Каролина Блэк, раскрасневшаяся, с волосами, выбившимися из-под шляпки, протиснулась к нам. На плече она несла большой тюк, привязанный к палке. Мамочка поцеловала ее.
— Ну, у вас все есть?
— Да, кажется, — сказала запыхавшаяся Каролина Блэк, — слава богу, я вчера отдала доспехи мальчику, чтобы он сам их принес. Иначе я бы не добралась.
Я не знала, о чем они говорят, но, прежде чем успела спросить, мамочка повернулась ко мне.
— А теперь, Мод, я оставлю вас с Юнис — она за вами присмотрит.
— Но ты ведь тоже участвуешь в марше? — спросила я, пытаясь скрыть панику, прорывавшуюся в моем голосе. — Ты будешь участвовать в марше с нами?

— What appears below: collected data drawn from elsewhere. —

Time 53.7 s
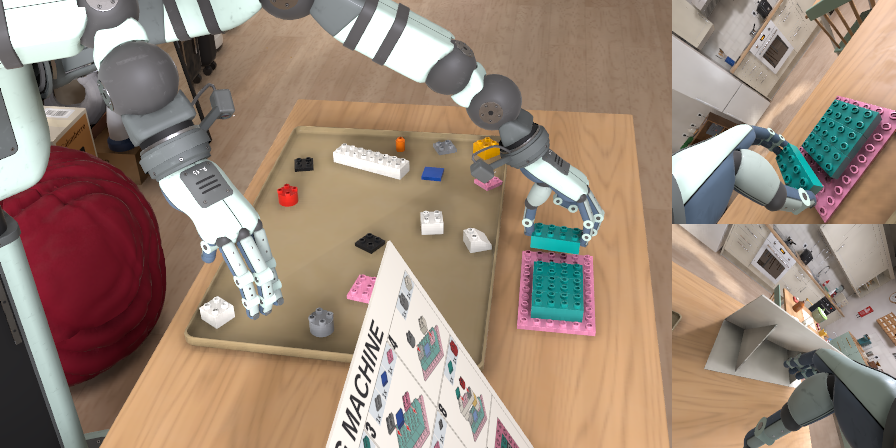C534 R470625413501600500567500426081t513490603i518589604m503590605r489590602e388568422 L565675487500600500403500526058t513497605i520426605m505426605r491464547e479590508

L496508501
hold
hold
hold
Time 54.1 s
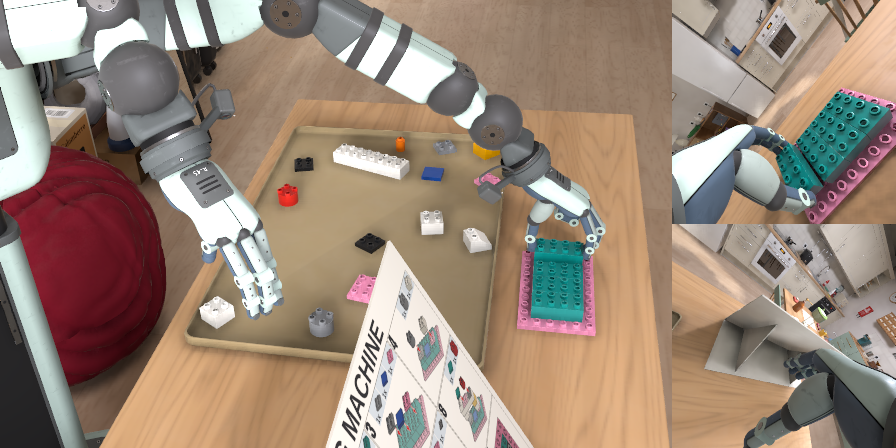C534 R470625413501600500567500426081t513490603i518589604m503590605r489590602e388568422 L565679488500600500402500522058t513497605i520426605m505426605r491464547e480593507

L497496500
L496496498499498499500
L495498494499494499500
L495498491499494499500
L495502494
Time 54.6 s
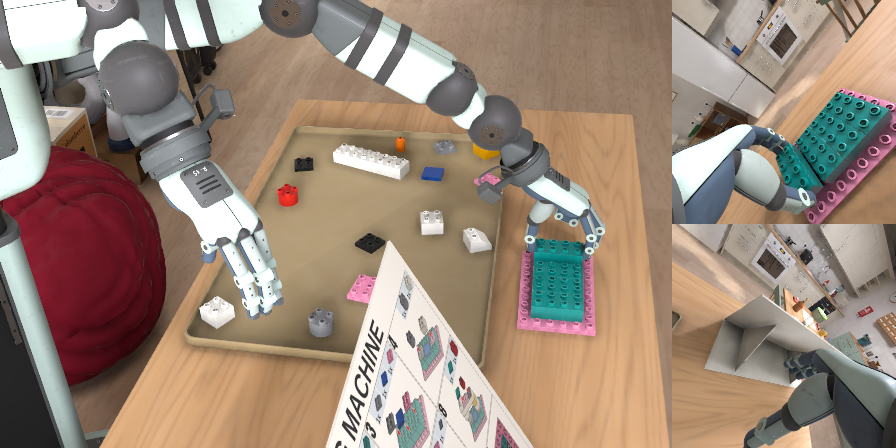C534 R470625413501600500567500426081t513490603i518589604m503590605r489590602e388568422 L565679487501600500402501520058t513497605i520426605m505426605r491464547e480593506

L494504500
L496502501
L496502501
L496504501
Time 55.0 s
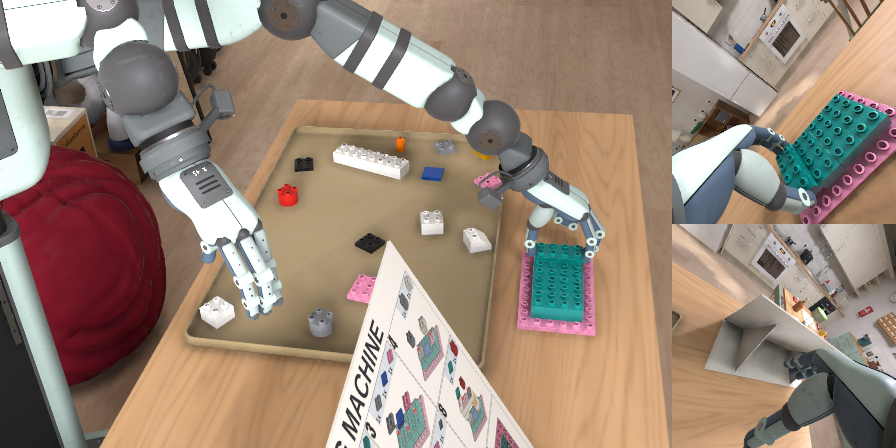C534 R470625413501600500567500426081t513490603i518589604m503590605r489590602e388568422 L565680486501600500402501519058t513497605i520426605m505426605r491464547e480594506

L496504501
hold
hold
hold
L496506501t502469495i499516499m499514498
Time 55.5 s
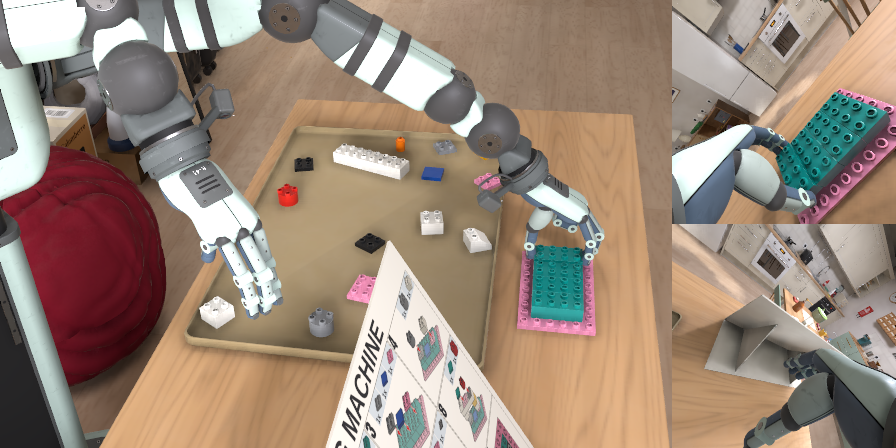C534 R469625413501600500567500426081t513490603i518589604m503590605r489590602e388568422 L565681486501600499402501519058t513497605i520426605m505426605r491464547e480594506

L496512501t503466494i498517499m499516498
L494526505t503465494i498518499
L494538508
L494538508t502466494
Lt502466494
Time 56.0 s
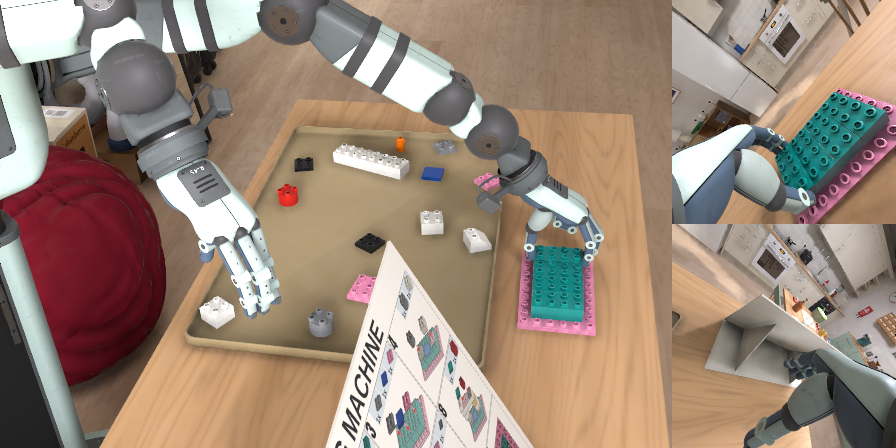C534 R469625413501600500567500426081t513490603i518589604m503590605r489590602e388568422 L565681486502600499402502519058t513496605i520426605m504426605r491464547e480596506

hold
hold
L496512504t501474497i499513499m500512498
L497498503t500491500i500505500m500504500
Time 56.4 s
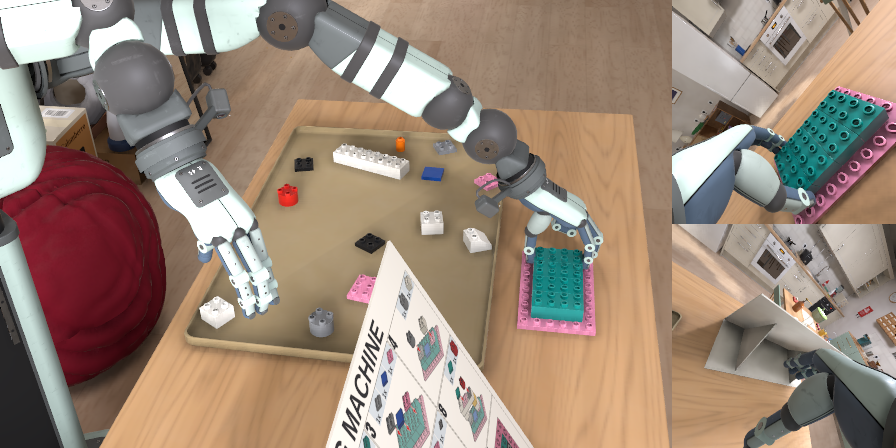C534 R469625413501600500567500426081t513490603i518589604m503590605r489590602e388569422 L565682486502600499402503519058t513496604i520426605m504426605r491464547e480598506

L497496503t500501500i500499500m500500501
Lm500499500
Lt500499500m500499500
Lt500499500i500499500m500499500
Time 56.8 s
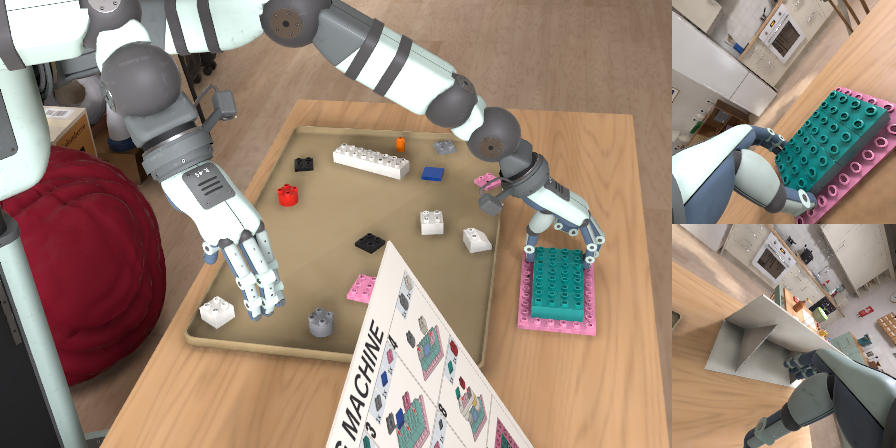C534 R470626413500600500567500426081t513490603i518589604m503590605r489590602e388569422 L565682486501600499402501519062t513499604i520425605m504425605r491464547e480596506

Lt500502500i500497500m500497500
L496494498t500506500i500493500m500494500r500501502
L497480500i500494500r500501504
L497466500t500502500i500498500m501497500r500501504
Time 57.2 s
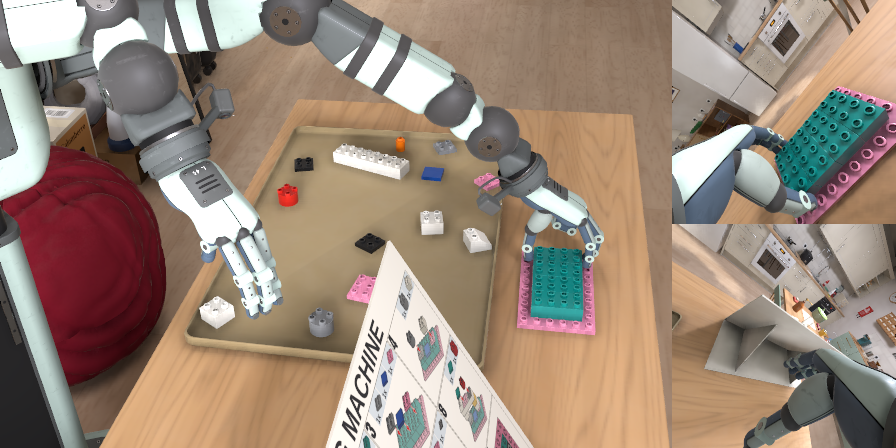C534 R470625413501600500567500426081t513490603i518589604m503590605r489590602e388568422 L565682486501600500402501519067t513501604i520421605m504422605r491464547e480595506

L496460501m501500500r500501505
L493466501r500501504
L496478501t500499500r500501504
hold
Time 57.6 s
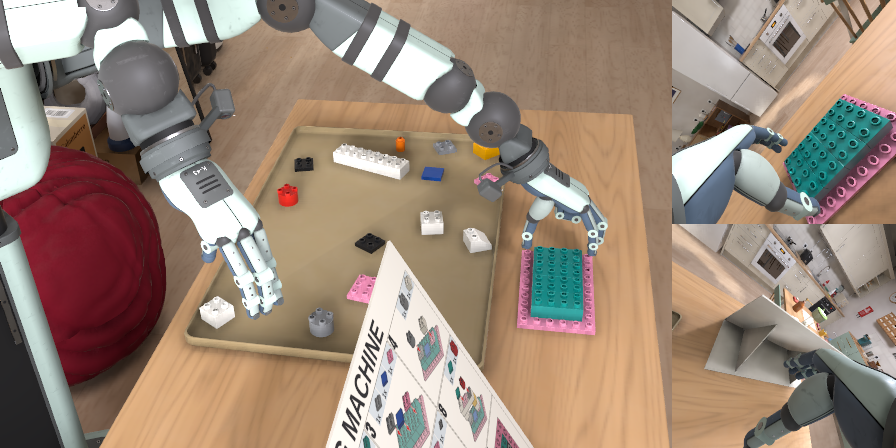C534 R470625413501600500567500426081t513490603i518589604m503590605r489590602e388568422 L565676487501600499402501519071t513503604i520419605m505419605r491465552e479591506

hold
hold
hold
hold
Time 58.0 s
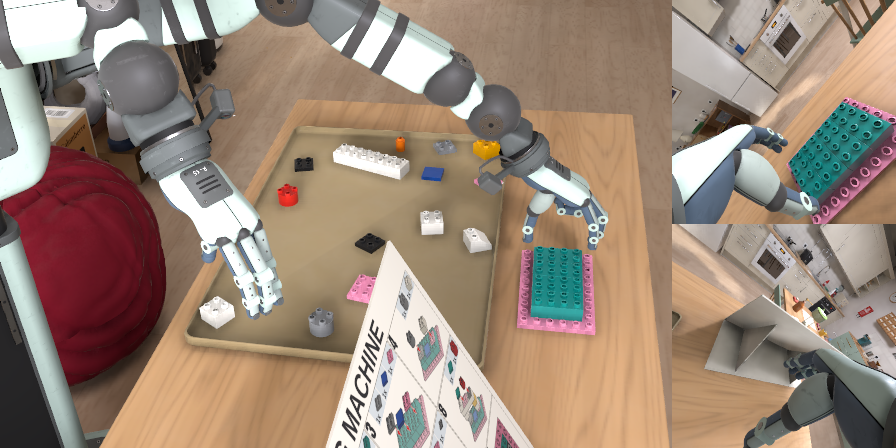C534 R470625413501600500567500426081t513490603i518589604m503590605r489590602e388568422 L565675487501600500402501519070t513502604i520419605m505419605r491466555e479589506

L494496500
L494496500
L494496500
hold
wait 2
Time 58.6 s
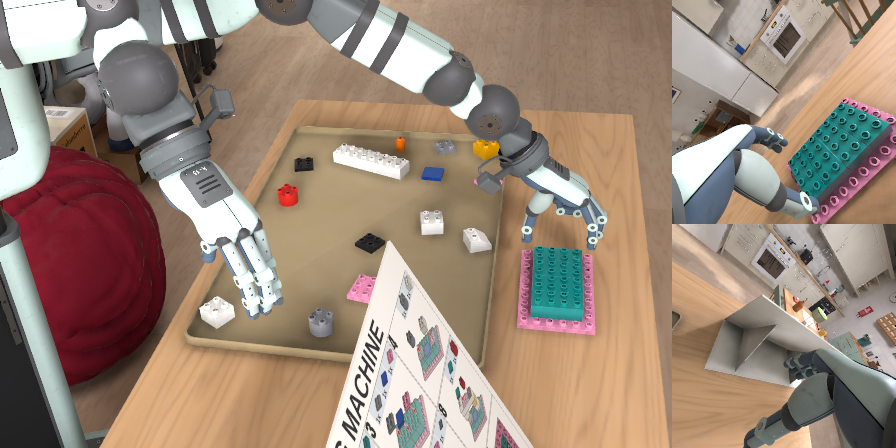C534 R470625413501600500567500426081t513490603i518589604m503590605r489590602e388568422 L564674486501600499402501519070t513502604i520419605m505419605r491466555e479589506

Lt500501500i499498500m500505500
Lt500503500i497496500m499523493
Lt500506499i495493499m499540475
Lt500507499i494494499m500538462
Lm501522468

— Да, я буду в колонне, но у меня дела в другой ее части. Здесь вы будете в порядке — большинство из этих женщин вам знакомо.
— А ты куда идешь? Что будешь делать?
— Это сюрприз.
— Но мы думали, что будем с тобой. Мы сказали миссис Уотерхаус, что будем под твоим присмотром.
Мамочка нетерпеливо тряхнула головой.
— То, что мне предстоит делать, — гораздо важнее, чем присматривать за вами. И, по правде говоря, Юнис в этой роли выступит куда как лучше меня. Она — транспарант-менеджер в этой части процессии и знает, что нужно делать. С ней вы в надежных руках. Я найду вас в конце дня — после Великого крика в пять часов. Подходите к пятой трибуне, где будет выступать миссис Панкхерст. Там и встретимся. А теперь нам пора. Ну, веселитесь, девочки! Запомни, Мод, — пятая трибуна после Великого крика. — Она взяла Каролину Блэк под руку, и вместе они ринулись в толпу. Я старалась не смотреть им вслед, но не могла отвести взгляд — это было все равно что наблюдать, как стремительный водный поток уносит прутик.
Лавиния побледнела.
— Что мы будем без нее делать? — простонала она.